Security Posture Report¶
rampart report compliance generates a security posture report that evaluates how well your Rampart deployment enforces key agent security controls.
What it checks¶
The report evaluates four areas of Rampart's enforcement:
| Control | Name | What it checks |
|---|---|---|
| RC-1 | Tool Call Authorization | All tool calls are evaluated against policy before executing |
| RC-2 | Audit Logging | A tamper-evident audit chain is maintained |
| RC-3 | Human-in-the-Loop | Sensitive operations require human approval |
| RC-4 | Data Exfiltration Prevention | Credential and sensitive path access is blocked |
These are Rampart's own controls — they are not part of an external compliance standard.
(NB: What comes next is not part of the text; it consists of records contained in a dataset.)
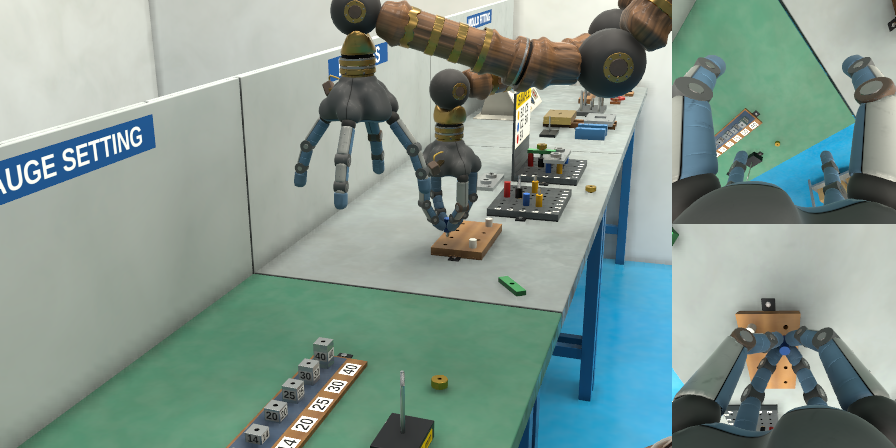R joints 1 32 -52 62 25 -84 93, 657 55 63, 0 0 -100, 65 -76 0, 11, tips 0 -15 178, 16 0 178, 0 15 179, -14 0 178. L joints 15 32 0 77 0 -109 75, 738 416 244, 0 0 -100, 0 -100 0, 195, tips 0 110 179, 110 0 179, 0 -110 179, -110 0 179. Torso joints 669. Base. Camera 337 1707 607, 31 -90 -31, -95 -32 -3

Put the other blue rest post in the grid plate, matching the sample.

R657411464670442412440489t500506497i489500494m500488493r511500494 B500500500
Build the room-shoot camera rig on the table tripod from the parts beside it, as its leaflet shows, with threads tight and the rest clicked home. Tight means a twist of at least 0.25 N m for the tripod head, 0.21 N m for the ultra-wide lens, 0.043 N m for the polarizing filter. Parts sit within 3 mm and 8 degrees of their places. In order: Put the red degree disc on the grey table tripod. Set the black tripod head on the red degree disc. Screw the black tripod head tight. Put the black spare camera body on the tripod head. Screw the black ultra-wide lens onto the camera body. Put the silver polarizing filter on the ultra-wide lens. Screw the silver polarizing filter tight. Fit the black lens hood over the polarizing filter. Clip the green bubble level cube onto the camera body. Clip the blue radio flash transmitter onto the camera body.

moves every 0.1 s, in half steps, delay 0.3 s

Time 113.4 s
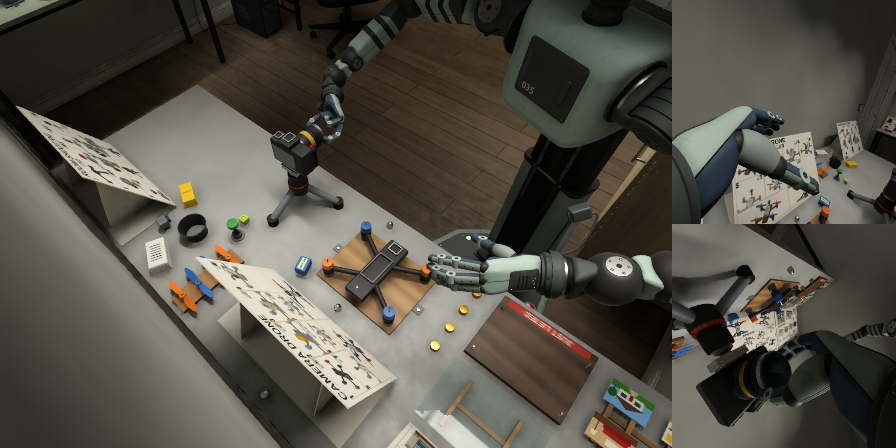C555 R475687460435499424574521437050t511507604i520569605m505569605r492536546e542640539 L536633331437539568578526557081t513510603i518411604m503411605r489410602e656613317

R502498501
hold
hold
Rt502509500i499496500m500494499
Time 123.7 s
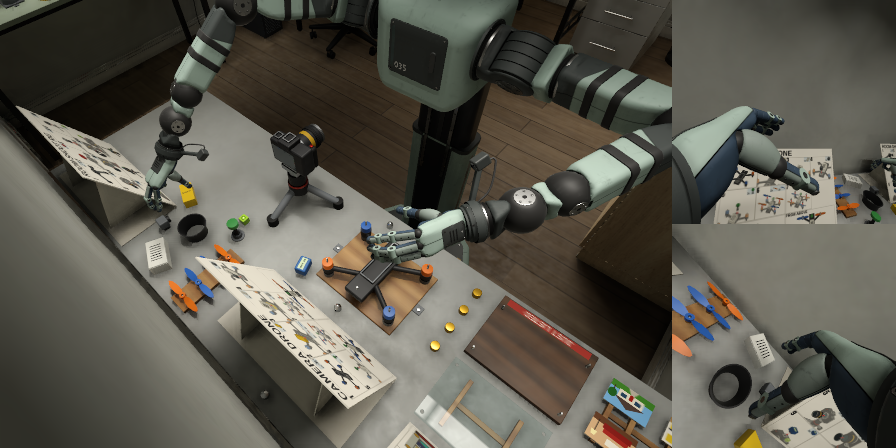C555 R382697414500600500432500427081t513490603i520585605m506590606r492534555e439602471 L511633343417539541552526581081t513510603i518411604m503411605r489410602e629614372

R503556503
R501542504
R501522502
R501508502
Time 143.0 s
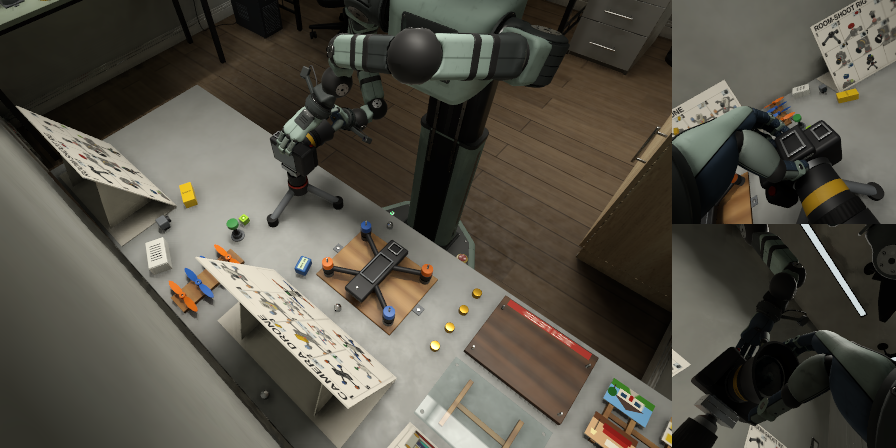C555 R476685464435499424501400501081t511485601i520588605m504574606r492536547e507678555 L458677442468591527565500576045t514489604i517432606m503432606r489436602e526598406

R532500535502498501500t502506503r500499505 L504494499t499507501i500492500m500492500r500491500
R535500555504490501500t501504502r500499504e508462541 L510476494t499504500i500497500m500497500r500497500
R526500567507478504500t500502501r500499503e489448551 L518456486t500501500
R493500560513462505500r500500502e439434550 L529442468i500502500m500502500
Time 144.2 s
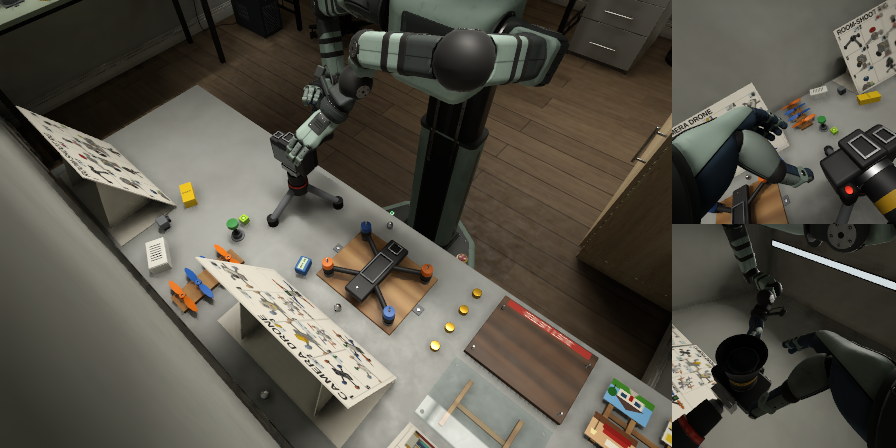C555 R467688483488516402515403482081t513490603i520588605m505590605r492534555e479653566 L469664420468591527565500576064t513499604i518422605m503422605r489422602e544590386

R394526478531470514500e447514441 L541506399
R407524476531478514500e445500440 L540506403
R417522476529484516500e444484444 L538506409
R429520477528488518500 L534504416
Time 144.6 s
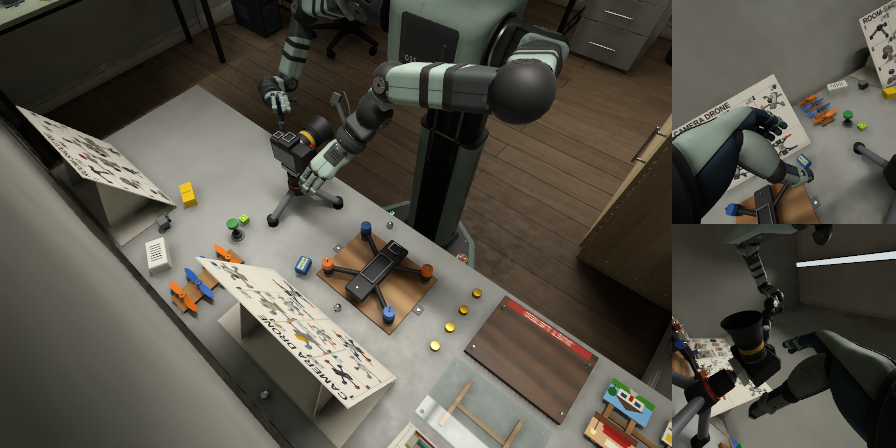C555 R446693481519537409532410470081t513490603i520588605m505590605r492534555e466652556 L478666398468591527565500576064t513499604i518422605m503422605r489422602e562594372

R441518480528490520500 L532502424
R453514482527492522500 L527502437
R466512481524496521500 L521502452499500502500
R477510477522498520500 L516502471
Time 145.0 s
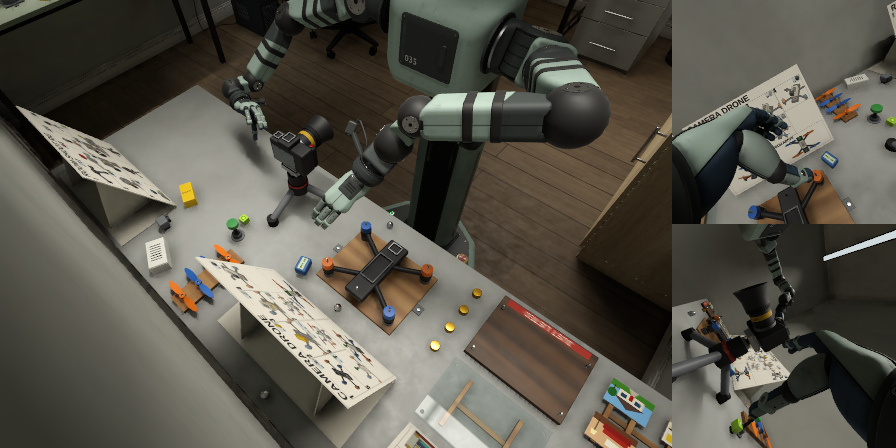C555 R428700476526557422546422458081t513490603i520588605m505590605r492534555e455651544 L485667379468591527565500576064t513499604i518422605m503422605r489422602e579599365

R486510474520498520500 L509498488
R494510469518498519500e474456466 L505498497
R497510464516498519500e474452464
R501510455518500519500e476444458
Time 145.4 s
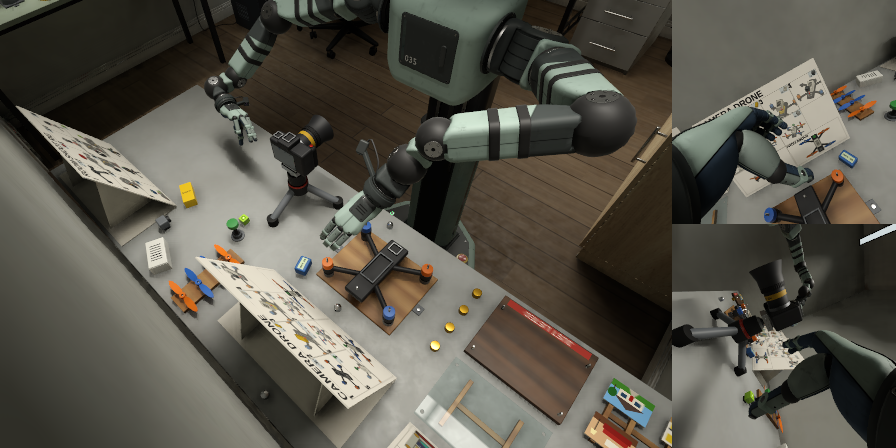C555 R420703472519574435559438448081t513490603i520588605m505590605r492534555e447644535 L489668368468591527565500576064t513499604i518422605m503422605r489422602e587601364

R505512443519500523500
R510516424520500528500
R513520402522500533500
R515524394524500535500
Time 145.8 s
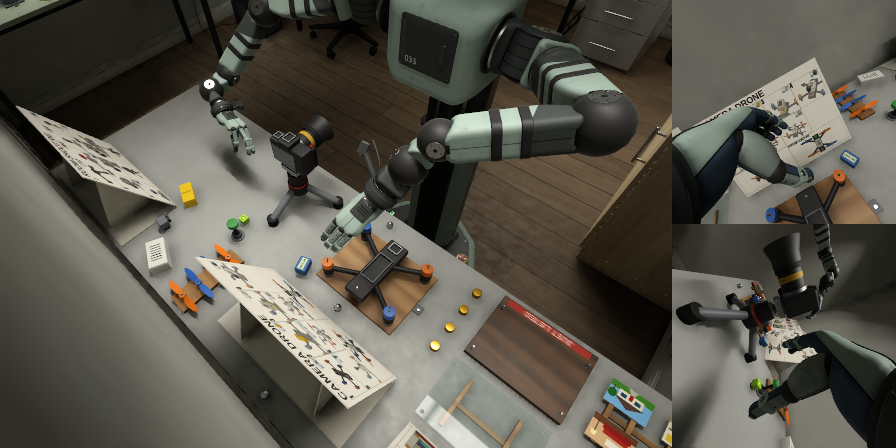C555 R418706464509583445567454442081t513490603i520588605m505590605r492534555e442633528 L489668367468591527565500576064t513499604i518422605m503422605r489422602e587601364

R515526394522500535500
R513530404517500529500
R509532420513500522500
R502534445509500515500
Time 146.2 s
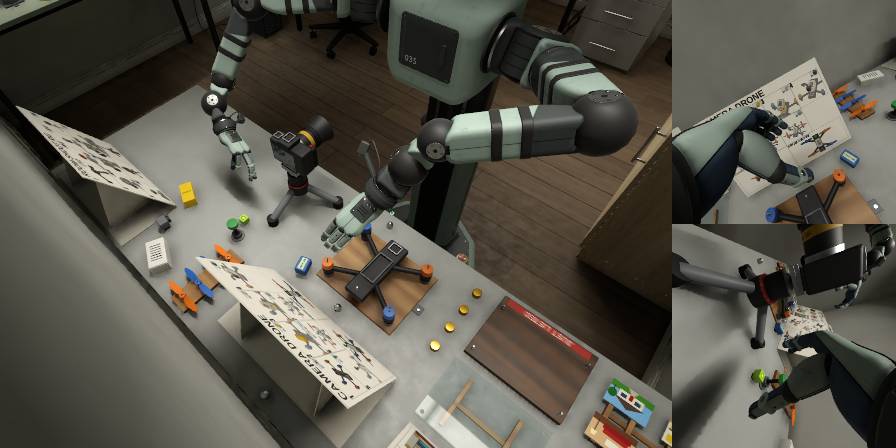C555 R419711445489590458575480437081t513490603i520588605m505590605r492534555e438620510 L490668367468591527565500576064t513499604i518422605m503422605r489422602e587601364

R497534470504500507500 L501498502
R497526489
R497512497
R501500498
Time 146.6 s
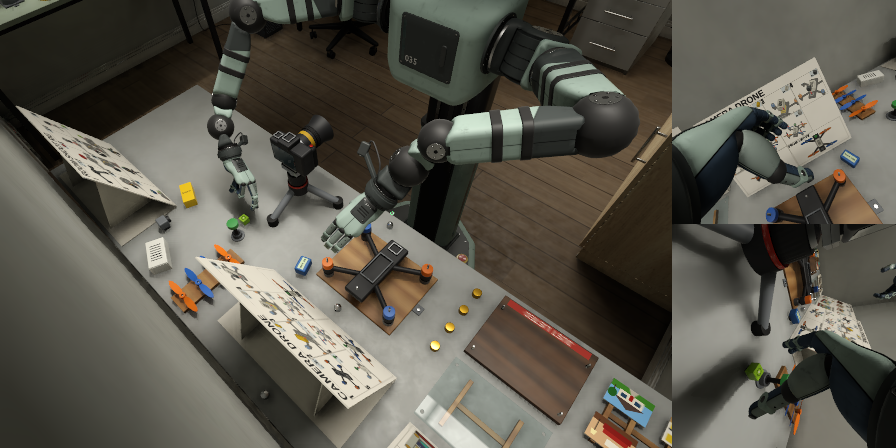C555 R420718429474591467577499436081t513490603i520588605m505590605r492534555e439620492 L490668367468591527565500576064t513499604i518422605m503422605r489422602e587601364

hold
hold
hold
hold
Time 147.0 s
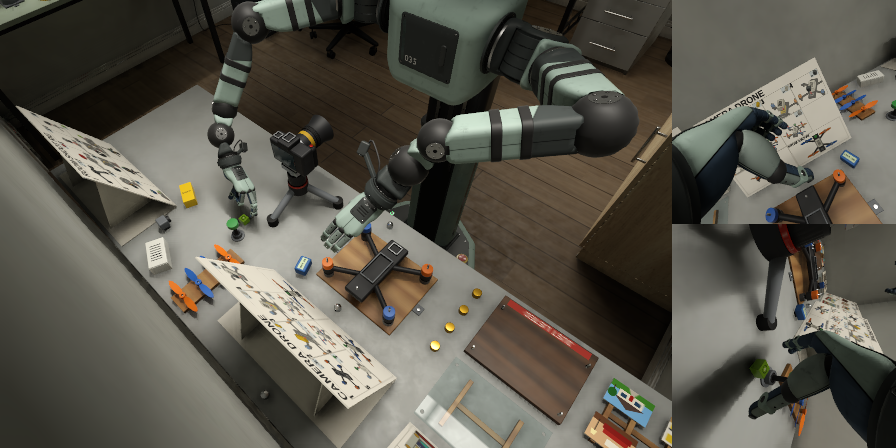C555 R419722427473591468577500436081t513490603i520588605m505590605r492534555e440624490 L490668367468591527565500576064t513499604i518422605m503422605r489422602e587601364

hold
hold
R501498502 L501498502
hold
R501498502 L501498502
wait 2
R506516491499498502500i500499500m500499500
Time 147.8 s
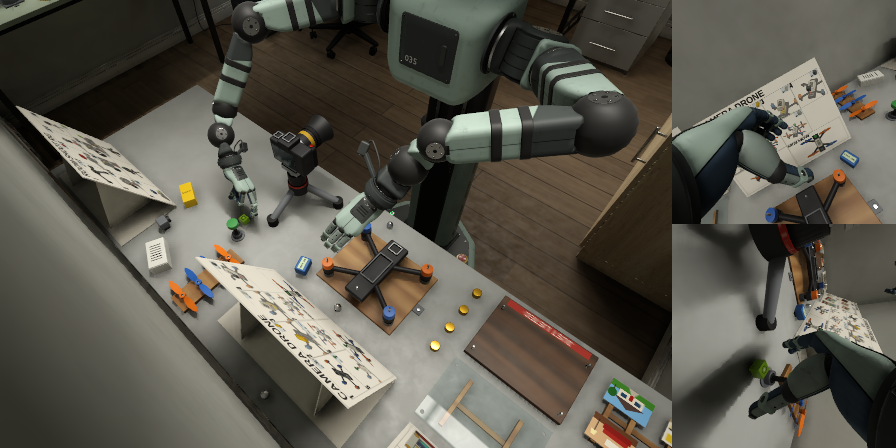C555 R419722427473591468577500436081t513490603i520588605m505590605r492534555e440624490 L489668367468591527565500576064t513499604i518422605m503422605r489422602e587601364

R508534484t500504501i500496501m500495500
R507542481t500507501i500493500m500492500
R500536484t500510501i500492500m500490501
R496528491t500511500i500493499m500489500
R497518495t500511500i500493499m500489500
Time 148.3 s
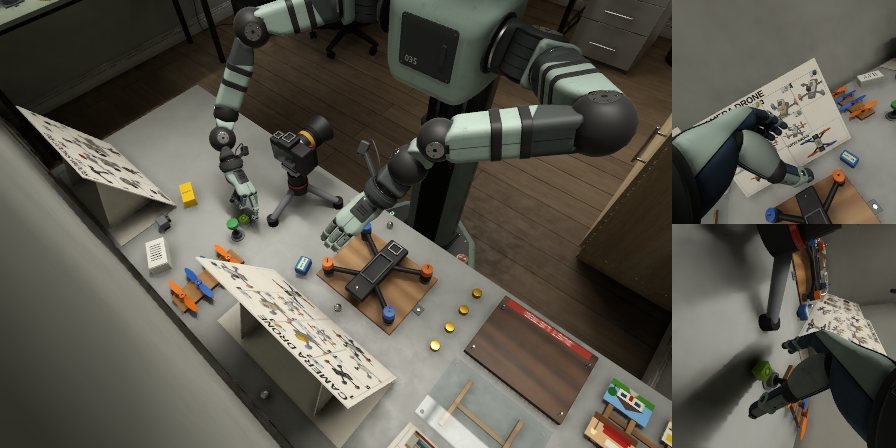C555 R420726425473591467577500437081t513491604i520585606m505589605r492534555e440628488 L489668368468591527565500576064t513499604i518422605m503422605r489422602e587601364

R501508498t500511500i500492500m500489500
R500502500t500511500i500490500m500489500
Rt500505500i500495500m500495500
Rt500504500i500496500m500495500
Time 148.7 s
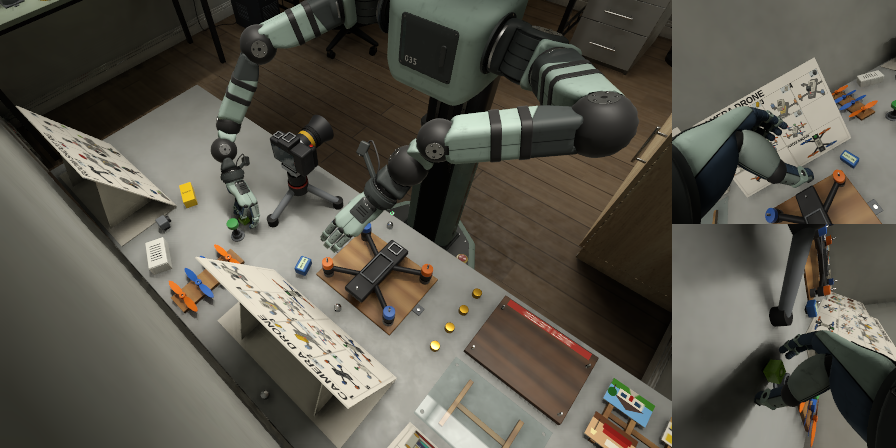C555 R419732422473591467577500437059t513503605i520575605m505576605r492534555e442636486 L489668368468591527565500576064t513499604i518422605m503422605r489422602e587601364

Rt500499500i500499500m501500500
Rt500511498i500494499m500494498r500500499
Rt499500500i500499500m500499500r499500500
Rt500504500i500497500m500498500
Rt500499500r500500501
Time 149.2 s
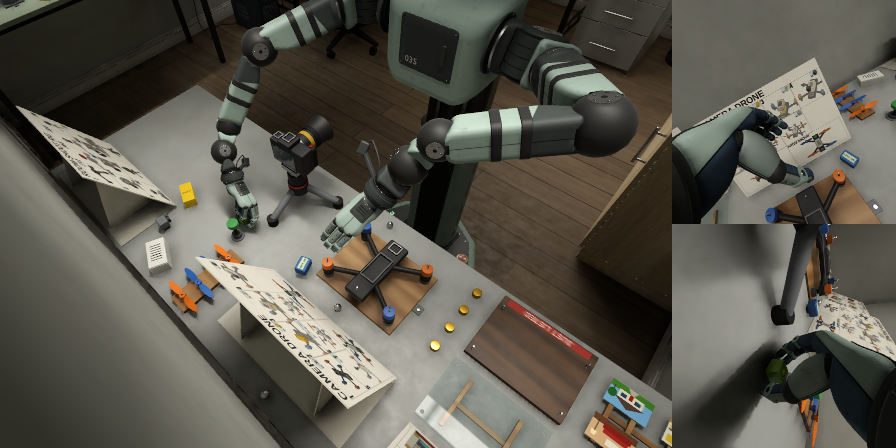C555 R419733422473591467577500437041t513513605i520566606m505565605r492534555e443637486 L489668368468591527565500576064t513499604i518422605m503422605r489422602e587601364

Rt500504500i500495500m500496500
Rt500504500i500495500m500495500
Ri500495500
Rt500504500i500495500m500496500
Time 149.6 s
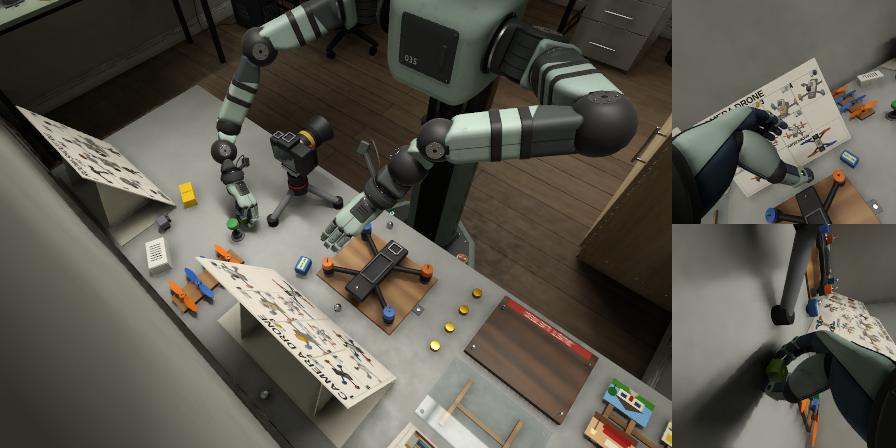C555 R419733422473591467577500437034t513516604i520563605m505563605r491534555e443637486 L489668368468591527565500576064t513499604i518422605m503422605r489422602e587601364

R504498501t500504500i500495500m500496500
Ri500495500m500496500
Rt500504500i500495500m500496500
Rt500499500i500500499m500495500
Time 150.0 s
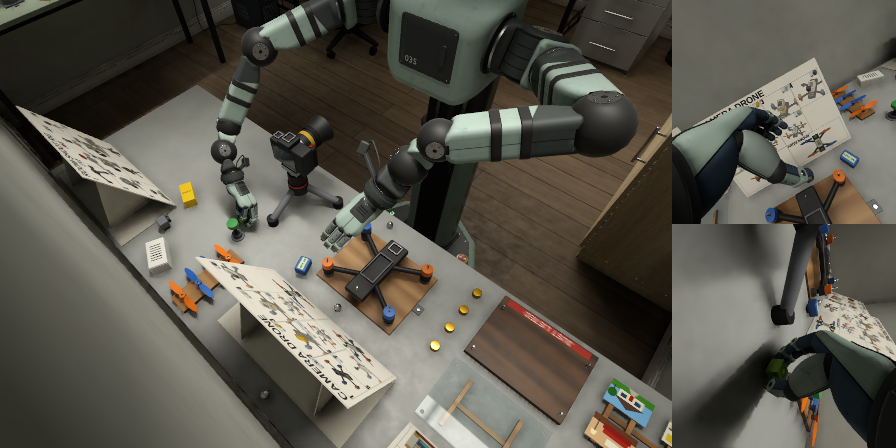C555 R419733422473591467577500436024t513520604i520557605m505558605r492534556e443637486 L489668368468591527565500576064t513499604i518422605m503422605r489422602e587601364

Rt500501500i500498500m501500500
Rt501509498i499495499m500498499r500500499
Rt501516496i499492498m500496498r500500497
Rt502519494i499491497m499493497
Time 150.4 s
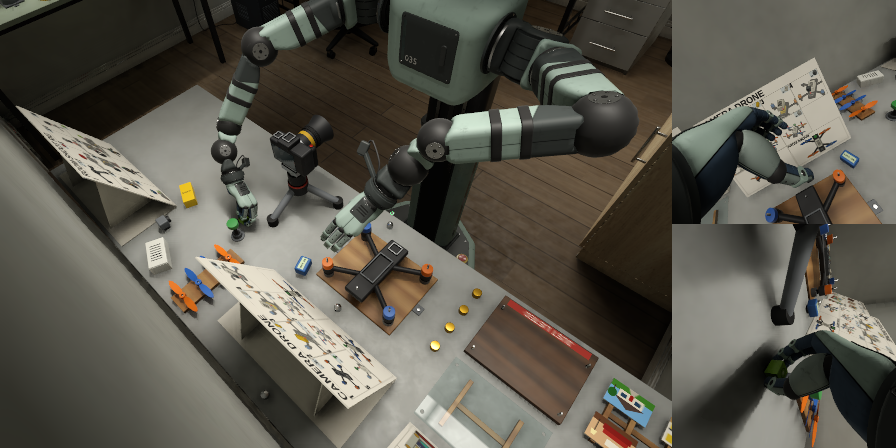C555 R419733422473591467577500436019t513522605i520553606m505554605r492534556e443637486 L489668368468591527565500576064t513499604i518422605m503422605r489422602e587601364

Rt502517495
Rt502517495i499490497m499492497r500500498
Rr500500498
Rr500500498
If your organization needs to comply with frameworks like AIUC-1, SOC 2, or NIST AI RMF, this report can serve as supporting evidence but does not constitute certification.
Generating a report¶
Example output (with audit logs):
Rampart Security Posture Report
================================
This report evaluates how well your Rampart deployment enforces key
agent security controls.
Learn more: https://docs.rampart.sh/guides/compliance/
Report ID: 3a1e1cc1-09b5-4641-b502-3ef8b1f9fc29
Generated: 2026-02-28T22:08:48Z
Period: 2026-01-29 to 2026-02-28
Rampart Version: v0.8.1
Standard: Rampart Security Posture
Overall Status: PASS
Decision Counts
---------------
Total: 1,247
Allow: 1,089 (87%)
Deny: 143 (11%)
Ask: 15 (1%)
Controls
--------
RC-1 PASS Tool Call Authorization
- 1,247 tool calls evaluated against policy
- 0 tool calls bypassed policy evaluation
RC-2 PASS Audit Logging
- Audit chain verified: 1,247 events, 0 hash mismatches
RC-3 PASS Human-in-the-Loop
- 15 ask decisions recorded in reporting period
RC-4 PASS Data Exfiltration Prevention
- Policy covers: /etc/shadow, ~/.ssh/*, *.env, ~/.aws/credentials
Status levels¶
| Status | Meaning |
|---|---|
| PASS | All four controls pass |
| PARTIAL | Some controls pass, some warn |
| FAIL | One or more controls fail |
Note
A fresh installation with no audit history will show FAIL. This is expected — run Rampart with an agent to generate audit logs, then re-run the report.
Date ranges¶
Scope the report to a specific period:
rampart report compliance --since 2026-02-01
rampart report compliance --since 2026-02-01 --until 2026-02-28
Dates use YYYY-MM-DD format. The default period is the last 30 days.
JSON output¶
For CI pipelines or tooling integrations:
rampart report compliance --format json
rampart report compliance --format json --output posture-report.json
JSON output includes the full evidence array per control, suitable for internal audits or sharing with security teams.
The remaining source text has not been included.